Single by Johnny Hodges and Orchestra
- B-side: "Squaty Roo"
- Released: March 20, 1942
- Genre: jazz standard
- Length: 3:37
- Label: Bluebird
- Composer: Mercer Ellington
- Lyricist: Ted Persons

= Things Ain't What They Used to Be =

1942 jazz standard by Mercer Ellington and Ted Persons

"Things Ain't What They Used to Be" is a 1942 jazz standard with music by Mercer Ellington and lyrics by Ted Persons.

==Background==
In 1941 there was a strike against the American Society of Composers, Authors and Publishers, of which Duke Ellington was a member. Because of the strike he could not air his songs on the radio. Instead, he used songs written by his son Mercer and pianist Billy Strayhorn. Strayhorn's compositions of this time include "Take the 'A' Train", "Chelsea Bridge" and "Day Dream". Mercer wrote "Things Ain't What They Used to Be", "Blue Serge" and "Moon Mist".

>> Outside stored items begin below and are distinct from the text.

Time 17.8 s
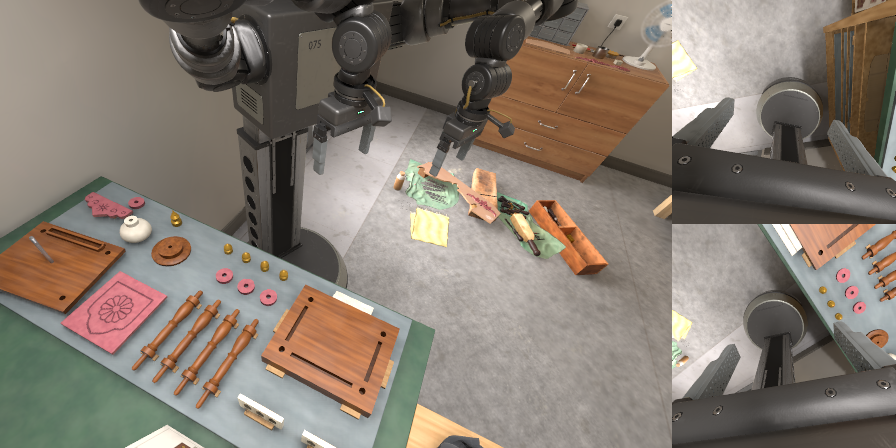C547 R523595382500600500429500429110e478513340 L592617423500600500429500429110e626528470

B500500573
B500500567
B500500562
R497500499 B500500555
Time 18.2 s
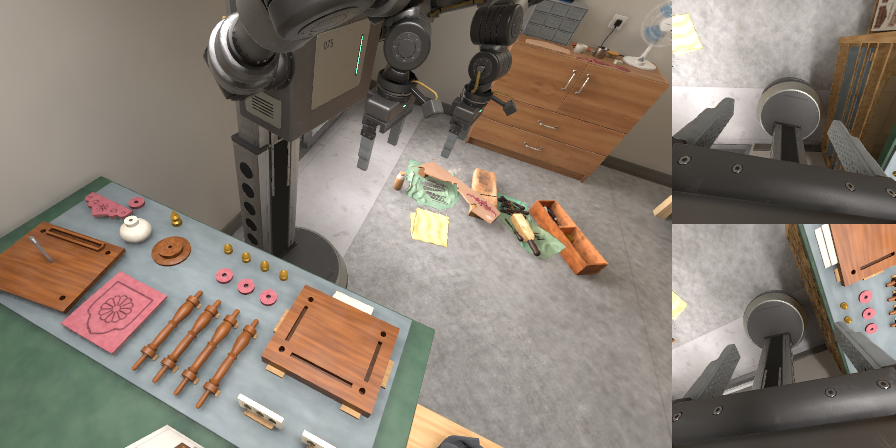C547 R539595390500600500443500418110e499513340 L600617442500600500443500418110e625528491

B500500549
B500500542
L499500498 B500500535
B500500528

Jazz musician and historian Chris Tyle argues that most likely Mercer Ellington came up with the melody and his father then arranged the song for the band. The song is most often played as an instrumental. Lyrics were written by Ted Persons. Johnny Hodges played it first, in Hollywood on July 3, 1941.

==Other versions==
- Charlie Barnet and His Orchestra (1942). This version went to number eight on the Harlem Hit Parade chart.
- Duke Ellington – Piano Reflections (1953)
- Dave Brubeck– Newport 1958 (1958)
- Duke Ellington and Ray Brown – This One's for Blanton (1972)
- Charles Mingus – Mingus Dynasty (1960)
- Oscar Peterson with Dizzy Gillespie, Clark Terry, and Eddie Lockjaw Davis – Oscar Peterson Jam/Montreux 77 (1977)

==Popular culture==
- Duke Ellington played it for the film Cabin in the Sky (1943).
- An instrumental version was frequently played as the closing music for The Tonight Show Starring Johnny Carson by The Tonight Show Band under the direction of Doc Severinsen.
- In the beginning of Soul, Joe Gardner leads his middle school jazz band in a poorly performed rendition of the piece.